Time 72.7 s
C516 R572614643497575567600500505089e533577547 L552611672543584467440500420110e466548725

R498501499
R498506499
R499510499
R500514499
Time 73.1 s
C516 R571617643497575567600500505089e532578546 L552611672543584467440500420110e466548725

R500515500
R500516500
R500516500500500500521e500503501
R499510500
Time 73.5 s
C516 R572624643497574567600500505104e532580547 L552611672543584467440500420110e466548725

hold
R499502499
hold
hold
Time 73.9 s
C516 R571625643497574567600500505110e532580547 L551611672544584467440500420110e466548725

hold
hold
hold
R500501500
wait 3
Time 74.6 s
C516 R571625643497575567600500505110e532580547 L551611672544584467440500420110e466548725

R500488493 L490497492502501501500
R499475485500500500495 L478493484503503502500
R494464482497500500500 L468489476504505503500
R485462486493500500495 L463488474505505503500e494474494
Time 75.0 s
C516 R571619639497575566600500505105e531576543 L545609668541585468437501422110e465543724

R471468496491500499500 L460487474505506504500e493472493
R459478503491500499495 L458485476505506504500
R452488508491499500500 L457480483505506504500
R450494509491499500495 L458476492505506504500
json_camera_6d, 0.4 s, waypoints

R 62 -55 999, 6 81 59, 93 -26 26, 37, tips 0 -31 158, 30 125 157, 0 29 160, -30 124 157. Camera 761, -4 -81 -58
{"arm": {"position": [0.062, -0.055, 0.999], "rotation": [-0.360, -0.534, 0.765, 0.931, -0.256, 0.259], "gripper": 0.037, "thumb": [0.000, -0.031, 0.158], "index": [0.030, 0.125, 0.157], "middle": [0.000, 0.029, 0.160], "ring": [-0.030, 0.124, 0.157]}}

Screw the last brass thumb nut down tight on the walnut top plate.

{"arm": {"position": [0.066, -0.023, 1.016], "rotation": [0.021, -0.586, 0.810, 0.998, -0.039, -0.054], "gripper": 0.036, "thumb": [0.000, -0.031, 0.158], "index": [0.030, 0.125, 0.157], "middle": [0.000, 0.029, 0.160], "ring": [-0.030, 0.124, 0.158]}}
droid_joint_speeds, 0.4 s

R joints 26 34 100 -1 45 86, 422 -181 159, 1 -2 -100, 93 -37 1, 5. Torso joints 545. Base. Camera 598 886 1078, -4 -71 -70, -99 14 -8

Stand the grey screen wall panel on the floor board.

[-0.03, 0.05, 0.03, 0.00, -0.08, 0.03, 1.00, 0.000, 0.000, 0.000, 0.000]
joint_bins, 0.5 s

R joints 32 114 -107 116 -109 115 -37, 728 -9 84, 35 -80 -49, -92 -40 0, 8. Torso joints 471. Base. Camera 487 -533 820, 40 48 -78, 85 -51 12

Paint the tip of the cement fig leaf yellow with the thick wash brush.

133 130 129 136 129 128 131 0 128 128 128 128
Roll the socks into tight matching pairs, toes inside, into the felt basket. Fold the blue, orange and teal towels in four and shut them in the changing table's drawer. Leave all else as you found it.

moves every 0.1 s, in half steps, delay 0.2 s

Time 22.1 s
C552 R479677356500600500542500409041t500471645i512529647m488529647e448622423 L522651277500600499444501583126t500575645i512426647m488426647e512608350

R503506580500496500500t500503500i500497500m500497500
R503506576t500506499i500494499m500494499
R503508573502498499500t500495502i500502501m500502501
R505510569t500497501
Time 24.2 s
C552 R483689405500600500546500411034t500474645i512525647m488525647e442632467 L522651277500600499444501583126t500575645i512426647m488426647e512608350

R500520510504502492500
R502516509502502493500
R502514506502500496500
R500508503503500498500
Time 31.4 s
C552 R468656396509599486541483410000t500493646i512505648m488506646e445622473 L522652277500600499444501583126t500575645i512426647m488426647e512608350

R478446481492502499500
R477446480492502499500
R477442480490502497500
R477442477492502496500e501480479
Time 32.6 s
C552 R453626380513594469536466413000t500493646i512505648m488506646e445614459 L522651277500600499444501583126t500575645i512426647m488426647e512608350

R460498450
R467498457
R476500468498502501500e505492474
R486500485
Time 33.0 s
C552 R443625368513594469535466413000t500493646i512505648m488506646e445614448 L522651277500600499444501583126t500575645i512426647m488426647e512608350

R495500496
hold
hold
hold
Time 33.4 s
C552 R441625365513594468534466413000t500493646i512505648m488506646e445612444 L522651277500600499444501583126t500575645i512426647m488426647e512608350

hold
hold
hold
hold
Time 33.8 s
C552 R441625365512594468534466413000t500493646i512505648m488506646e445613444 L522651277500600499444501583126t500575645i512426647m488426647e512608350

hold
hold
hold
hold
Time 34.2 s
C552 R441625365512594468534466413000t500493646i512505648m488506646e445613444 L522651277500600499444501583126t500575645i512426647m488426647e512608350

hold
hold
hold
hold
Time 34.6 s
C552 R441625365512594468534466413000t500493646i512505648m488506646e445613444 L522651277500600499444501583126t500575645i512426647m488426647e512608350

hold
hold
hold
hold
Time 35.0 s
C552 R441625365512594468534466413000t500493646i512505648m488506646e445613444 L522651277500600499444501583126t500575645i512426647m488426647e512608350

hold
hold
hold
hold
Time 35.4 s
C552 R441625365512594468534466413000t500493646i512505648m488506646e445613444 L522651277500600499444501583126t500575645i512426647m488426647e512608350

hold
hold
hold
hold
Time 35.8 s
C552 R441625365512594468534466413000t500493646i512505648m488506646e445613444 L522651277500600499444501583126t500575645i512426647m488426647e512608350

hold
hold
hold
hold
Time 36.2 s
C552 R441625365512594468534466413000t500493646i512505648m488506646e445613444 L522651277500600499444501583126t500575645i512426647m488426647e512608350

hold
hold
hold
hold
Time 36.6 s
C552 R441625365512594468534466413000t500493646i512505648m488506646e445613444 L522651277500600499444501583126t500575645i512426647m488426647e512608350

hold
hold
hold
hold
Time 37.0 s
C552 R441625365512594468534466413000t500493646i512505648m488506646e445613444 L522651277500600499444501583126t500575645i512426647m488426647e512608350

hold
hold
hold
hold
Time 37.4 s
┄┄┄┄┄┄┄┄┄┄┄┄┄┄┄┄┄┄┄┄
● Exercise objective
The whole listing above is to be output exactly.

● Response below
Time 72.7 s
C516 R572614643497575567600500505089e533577547 L552611672543584467440500420110e466548725

R498501499
R498506499
R499510499
R500514499
Time 73.1 s
C516 R571617643497575567600500505089e532578546 L552611672543584467440500420110e466548725

R500515500
R500516500
R500516500500500500521e500503501
R499510500
Time 73.5 s
C516 R572624643497574567600500505104e532580547 L552611672543584467440500420110e466548725

hold
R499502499
hold
hold
Time 73.9 s
C516 R571625643497574567600500505110e532580547 L551611672544584467440500420110e466548725

hold
hold
hold
R500501500
wait 3
Time 74.6 s
C516 R571625643497575567600500505110e532580547 L551611672544584467440500420110e466548725

R500488493 L490497492502501501500
R499475485500500500495 L478493484503503502500
R494464482497500500500 L468489476504505503500
R485462486493500500495 L463488474505505503500e494474494
Time 75.0 s
C516 R571619639497575566600500505105e531576543 L545609668541585468437501422110e465543724

R471468496491500499500 L460487474505506504500e493472493
R459478503491500499495 L458485476505506504500
R452488508491499500500 L457480483505506504500
R450494509491499500495 L458476492505506504500
json_camera_6d, 0.4 s, waypoints

R 62 -55 999, 6 81 59, 93 -26 26, 37, tips 0 -31 158, 30 125 157, 0 29 160, -30 124 157. Camera 761, -4 -81 -58
{"arm": {"position": [0.062, -0.055, 0.999], "rotation": [-0.360, -0.534, 0.765, 0.931, -0.256, 0.259], "gripper": 0.037, "thumb": [0.000, -0.031, 0.158], "index": [0.030, 0.125, 0.157], "middle": [0.000, 0.029, 0.160], "ring": [-0.030, 0.124, 0.157]}}

Screw the last brass thumb nut down tight on the walnut top plate.

{"arm": {"position": [0.066, -0.023, 1.016], "rotation": [0.021, -0.586, 0.810, 0.998, -0.039, -0.054], "gripper": 0.036, "thumb": [0.000, -0.031, 0.158], "index": [0.030, 0.125, 0.157], "middle": [0.000, 0.029, 0.160], "ring": [-0.030, 0.124, 0.158]}}
droid_joint_speeds, 0.4 s

R joints 26 34 100 -1 45 86, 422 -181 159, 1 -2 -100, 93 -37 1, 5. Torso joints 545. Base. Camera 598 886 1078, -4 -71 -70, -99 14 -8

Stand the grey screen wall panel on the floor board.

[-0.03, 0.05, 0.03, 0.00, -0.08, 0.03, 1.00, 0.000, 0.000, 0.000, 0.000]
joint_bins, 0.5 s

R joints 32 114 -107 116 -109 115 -37, 728 -9 84, 35 -80 -49, -92 -40 0, 8. Torso joints 471. Base. Camera 487 -533 820, 40 48 -78, 85 -51 12

Paint the tip of the cement fig leaf yellow with the thick wash brush.

133 130 129 136 129 128 131 0 128 128 128 128
Roll the socks into tight matching pairs, toes inside, into the felt basket. Fold the blue, orange and teal towels in four and shut them in the changing table's drawer. Leave all else as you found it.

moves every 0.1 s, in half steps, delay 0.2 s

Time 22.1 s
C552 R479677356500600500542500409041t500471645i512529647m488529647e448622423 L522651277500600499444501583126t500575645i512426647m488426647e512608350

R503506580500496500500t500503500i500497500m500497500
R503506576t500506499i500494499m500494499
R503508573502498499500t500495502i500502501m500502501
R505510569t500497501
Time 24.2 s
C552 R483689405500600500546500411034t500474645i512525647m488525647e442632467 L522651277500600499444501583126t500575645i512426647m488426647e512608350

R500520510504502492500
R502516509502502493500
R502514506502500496500
R500508503503500498500
Time 31.4 s
C552 R468656396509599486541483410000t500493646i512505648m488506646e445622473 L522652277500600499444501583126t500575645i512426647m488426647e512608350

R478446481492502499500
R477446480492502499500
R477442480490502497500
R477442477492502496500e501480479
Time 32.6 s
C552 R453626380513594469536466413000t500493646i512505648m488506646e445614459 L522651277500600499444501583126t500575645i512426647m488426647e512608350

R460498450
R467498457
R476500468498502501500e505492474
R486500485
Time 33.0 s
C552 R443625368513594469535466413000t500493646i512505648m488506646e445614448 L522651277500600499444501583126t500575645i512426647m488426647e512608350

R495500496
hold
hold
hold
Time 33.4 s
C552 R441625365513594468534466413000t500493646i512505648m488506646e445612444 L522651277500600499444501583126t500575645i512426647m488426647e512608350

hold
hold
hold
hold
Time 33.8 s
C552 R441625365512594468534466413000t500493646i512505648m488506646e445613444 L522651277500600499444501583126t500575645i512426647m488426647e512608350

hold
hold
hold
hold
Time 34.2 s
C552 R441625365512594468534466413000t500493646i512505648m488506646e445613444 L522651277500600499444501583126t500575645i512426647m488426647e512608350

hold
hold
hold
hold
Time 34.6 s
C552 R441625365512594468534466413000t500493646i512505648m488506646e445613444 L522651277500600499444501583126t500575645i512426647m488426647e512608350

hold
hold
hold
hold
Time 35.0 s
C552 R441625365512594468534466413000t500493646i512505648m488506646e445613444 L522651277500600499444501583126t500575645i512426647m488426647e512608350

hold
hold
hold
hold
Time 35.4 s
C552 R441625365512594468534466413000t500493646i512505648m488506646e445613444 L522651277500600499444501583126t500575645i512426647m488426647e512608350

hold
hold
hold
hold
Time 35.8 s
C552 R441625365512594468534466413000t500493646i512505648m488506646e445613444 L522651277500600499444501583126t500575645i512426647m488426647e512608350

hold
hold
hold
hold
Time 36.2 s
C552 R441625365512594468534466413000t500493646i512505648m488506646e445613444 L522651277500600499444501583126t500575645i512426647m488426647e512608350

hold
hold
hold
hold
Time 36.6 s
C552 R441625365512594468534466413000t500493646i512505648m488506646e445613444 L522651277500600499444501583126t500575645i512426647m488426647e512608350

hold
hold
hold
hold
Time 37.0 s
C552 R441625365512594468534466413000t500493646i512505648m488506646e445613444 L522651277500600499444501583126t500575645i512426647m488426647e512608350

hold
hold
hold
hold
Time 37.4 s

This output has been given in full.